Information Processing
• The components of information processing
are:
- Storing
- Retaining
- Retrieving information
Storing
• The human memory is the center of
information processing.
• Information processing occurs in stages and in
three sequential “storehouses” where
information is kept:
- sensory store
- short-term store
- long-term store
Sensory Store
• The sensory store is the mental “space” in the human
mind where sensory input lasts for just a second or two.
• If it is not processed immediately, it is lost.
• The brain automatically and subconsciously “tags” all
information with a value, either positive or negative; if
positive, it is processed
• For marketers, this means that although it is relatively
easy to get information into the consumer’s sensory
store, it is difficult to make a lasting impression.
Short-term Store
• The short-term store is where information is processed
and held for just a brief period.
• If information in the short-term store undergoes the
process known as rehearsal, which is the silent, mental
repetition of information, it is then transferred to the long-
term store.
• The transfer process takes from 2 to 10 seconds. If
information is not rehearsed and transferred, it is lost in
about 30 seconds or less.
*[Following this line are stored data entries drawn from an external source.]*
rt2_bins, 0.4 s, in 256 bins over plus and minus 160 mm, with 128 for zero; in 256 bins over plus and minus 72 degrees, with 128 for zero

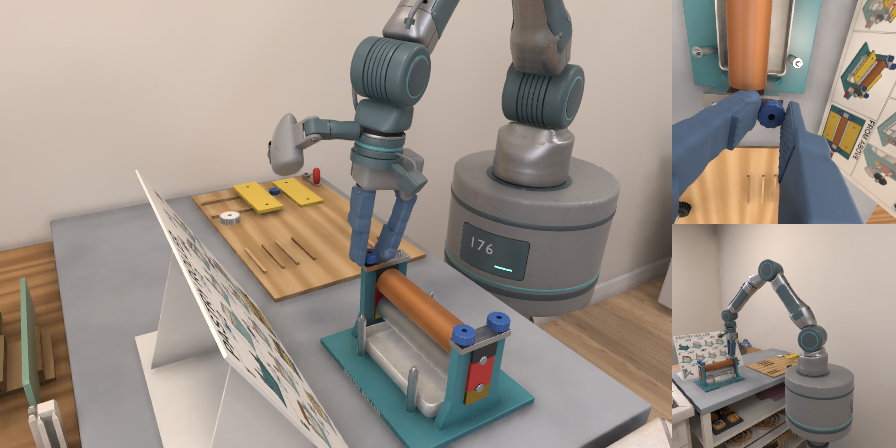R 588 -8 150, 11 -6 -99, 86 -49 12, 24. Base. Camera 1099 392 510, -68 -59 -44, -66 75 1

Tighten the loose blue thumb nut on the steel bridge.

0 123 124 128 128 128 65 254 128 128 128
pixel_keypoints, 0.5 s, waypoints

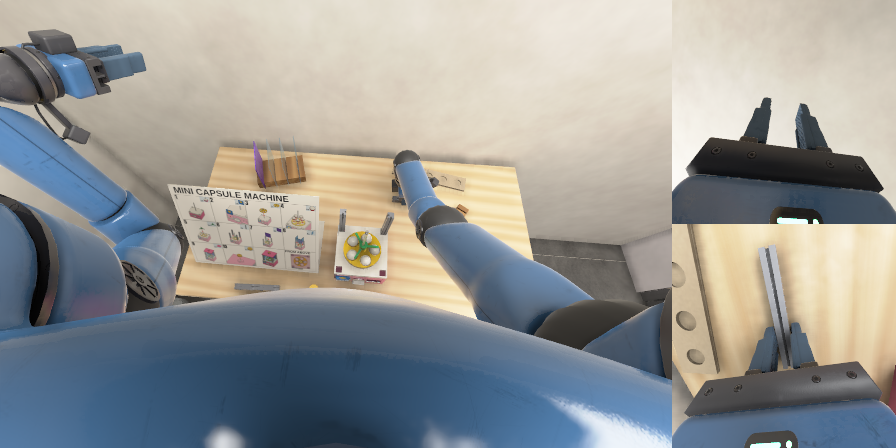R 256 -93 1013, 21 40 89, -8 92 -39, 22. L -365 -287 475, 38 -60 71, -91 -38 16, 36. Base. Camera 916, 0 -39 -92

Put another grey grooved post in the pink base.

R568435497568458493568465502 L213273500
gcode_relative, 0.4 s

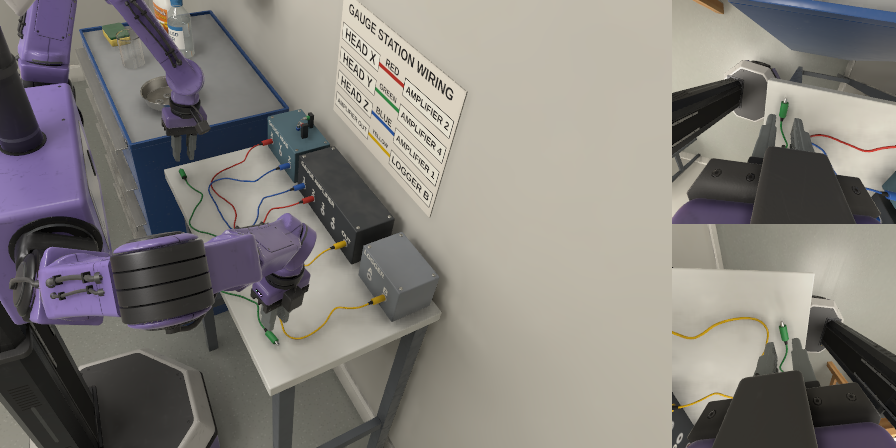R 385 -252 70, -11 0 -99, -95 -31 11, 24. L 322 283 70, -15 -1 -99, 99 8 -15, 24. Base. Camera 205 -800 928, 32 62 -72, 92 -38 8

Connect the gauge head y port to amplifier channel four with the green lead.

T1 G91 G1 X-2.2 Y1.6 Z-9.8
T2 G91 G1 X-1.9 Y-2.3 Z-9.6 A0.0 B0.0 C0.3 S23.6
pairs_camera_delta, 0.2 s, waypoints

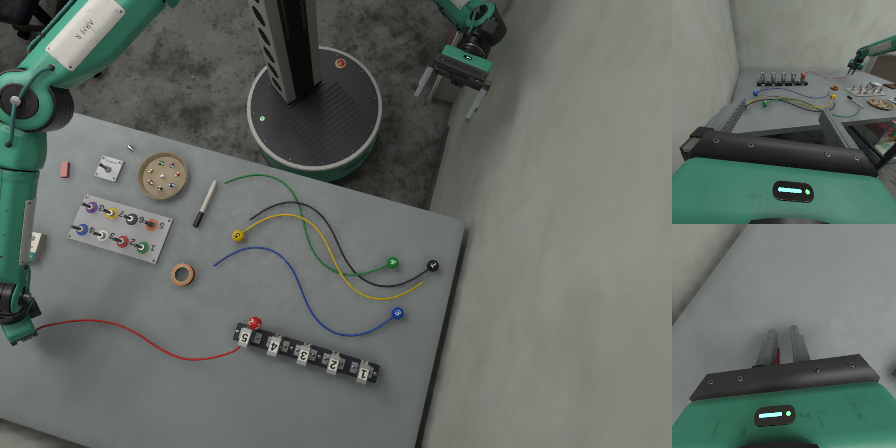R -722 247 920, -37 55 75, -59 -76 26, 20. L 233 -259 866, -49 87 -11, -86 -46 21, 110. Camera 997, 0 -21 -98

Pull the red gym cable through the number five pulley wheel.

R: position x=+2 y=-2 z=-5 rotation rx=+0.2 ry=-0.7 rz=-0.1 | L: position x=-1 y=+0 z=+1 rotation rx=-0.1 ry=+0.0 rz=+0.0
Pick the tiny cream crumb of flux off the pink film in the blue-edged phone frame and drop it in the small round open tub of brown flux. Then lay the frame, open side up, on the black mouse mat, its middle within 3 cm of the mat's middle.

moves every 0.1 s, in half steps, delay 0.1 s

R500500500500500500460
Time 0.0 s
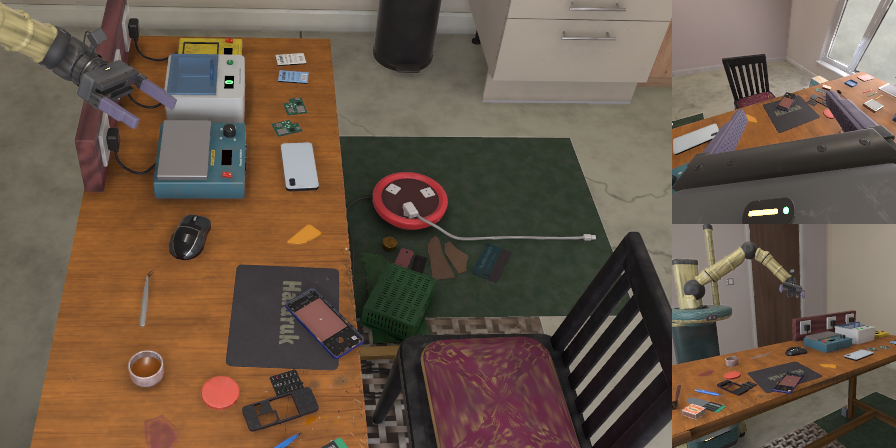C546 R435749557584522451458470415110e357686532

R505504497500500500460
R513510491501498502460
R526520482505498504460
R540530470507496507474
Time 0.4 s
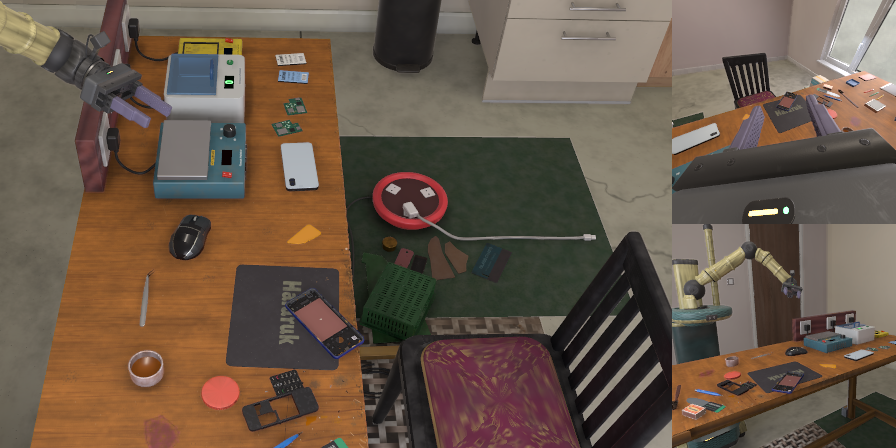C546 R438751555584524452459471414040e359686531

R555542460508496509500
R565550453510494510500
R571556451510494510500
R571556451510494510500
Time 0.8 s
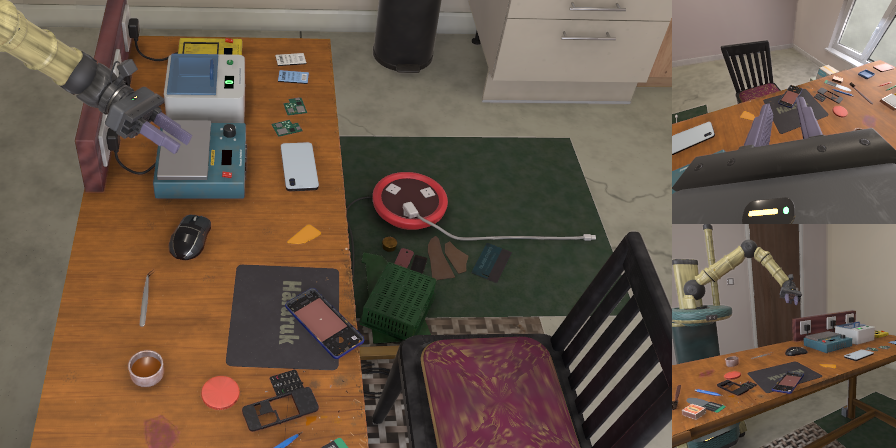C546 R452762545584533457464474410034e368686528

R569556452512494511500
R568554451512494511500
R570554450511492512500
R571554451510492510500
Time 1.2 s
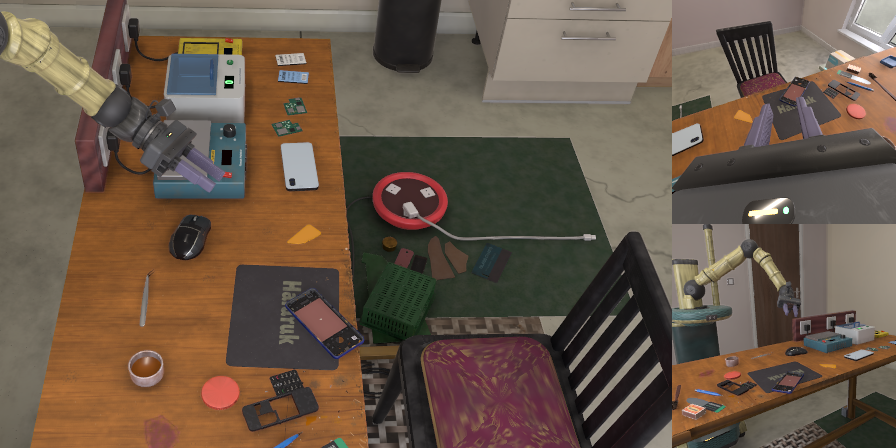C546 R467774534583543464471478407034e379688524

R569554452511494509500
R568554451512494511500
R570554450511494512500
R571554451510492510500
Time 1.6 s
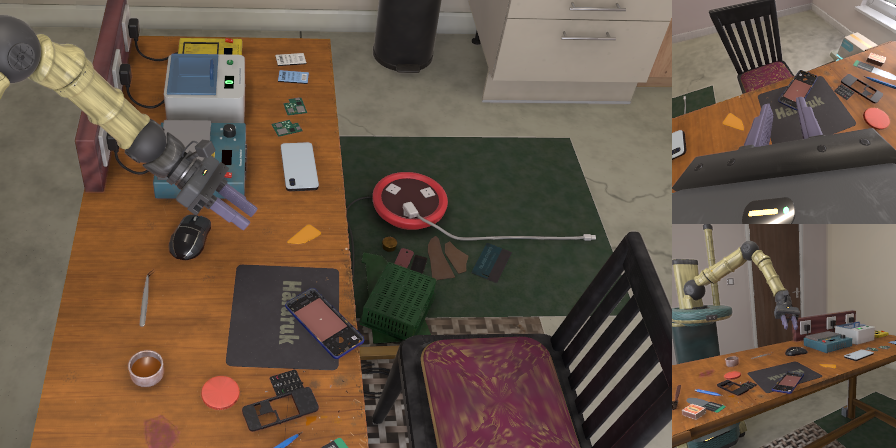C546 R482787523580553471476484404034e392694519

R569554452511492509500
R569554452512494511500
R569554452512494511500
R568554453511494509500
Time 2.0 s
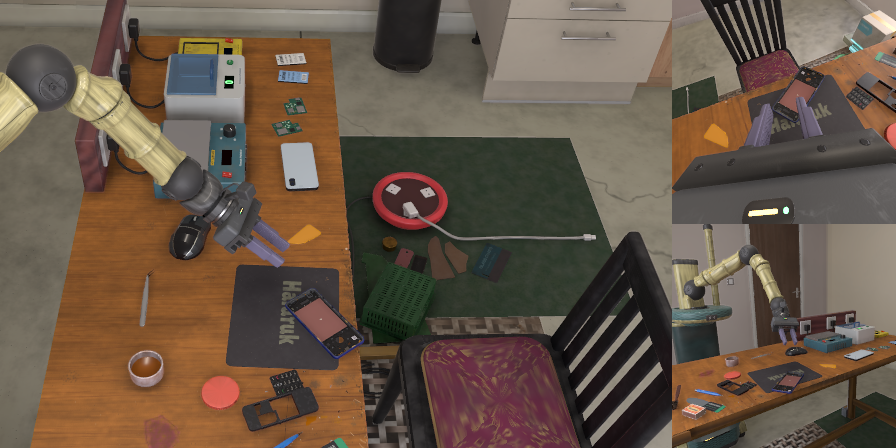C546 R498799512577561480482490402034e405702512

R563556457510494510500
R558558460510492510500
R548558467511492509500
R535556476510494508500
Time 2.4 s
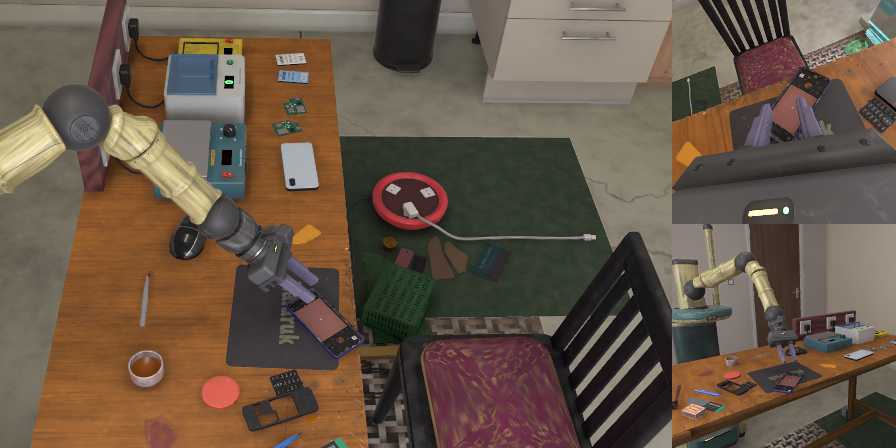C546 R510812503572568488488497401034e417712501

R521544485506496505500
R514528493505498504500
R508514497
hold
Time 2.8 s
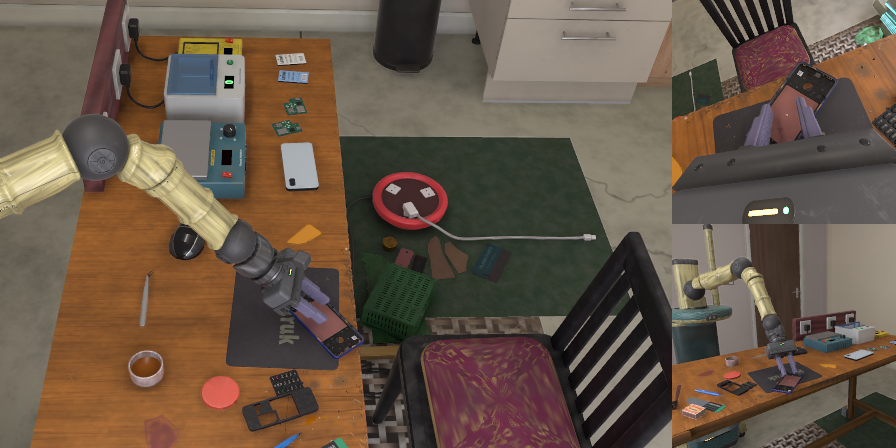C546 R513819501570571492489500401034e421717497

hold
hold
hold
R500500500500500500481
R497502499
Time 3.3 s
The amount of information that
can be held in short-term storage is limited to about four
or five items.
Long-term Store
• The long-term store is the mental “space”
where information is retained for extended
periods of time
• Although it is possible to forget something
within a few minutes after the information
reaches long-term storage, it is more common
for data in long-term storage to last for days,
weeks, or even years.
Information Retention
• Information does not merely remain in long-
term storage waiting to be retrieved.
• It is constantly organized and reorganized, as
new chunks of information are received and
new links among those chunks are created.
• EX: Service upgrades (Banks, Telecom etc.)
Retrieval
• Retrieval is the process by which people
recover information from the long-term store;
it is frequently triggered by external cues.
• EX: When we see a product in the store TV, we
automatically retrieve the applicable
information our brains have stored (may be
from past experience of using the product or
we have seen it in ads)
Application of cognitive learning
• Problem solution based advertising
• EX: - out of phone credit, use bKash to
instantly recharge
- toothache, use sensodyne rapid relief
toothpaste for instant pain relief
Consumer Involvement
• All purchases, especially routine ones, do not
require complex and extensive information
processing and evaluation.
• This can be explained by consumer
involvement.
• Consumer involvement is the degree of
personal relevance that the product or
purchase holds for the consumer.
Consumer Involvement
• High-involvement purchases are very important to the
consumer (e.g., in terms of perceived risk) and thus
provoke extensive problem solving and information
processing (EX: Cars, Mobiles)
• Low-involvement purchases are not very important,
hold little relevance, have little perceived risk, and
provoke limited information processing (EX: Bread, Egg)
• Some products/services varies as high/low involvement
depending on the individual (EX: Shampoo)
Application of consumer involvement

• Marketers must provide adequate information


in appropriate places such as product label,
packaging, and ads for high-involvement
products
• Marketers may focus on product
differentiation in low-involvement products.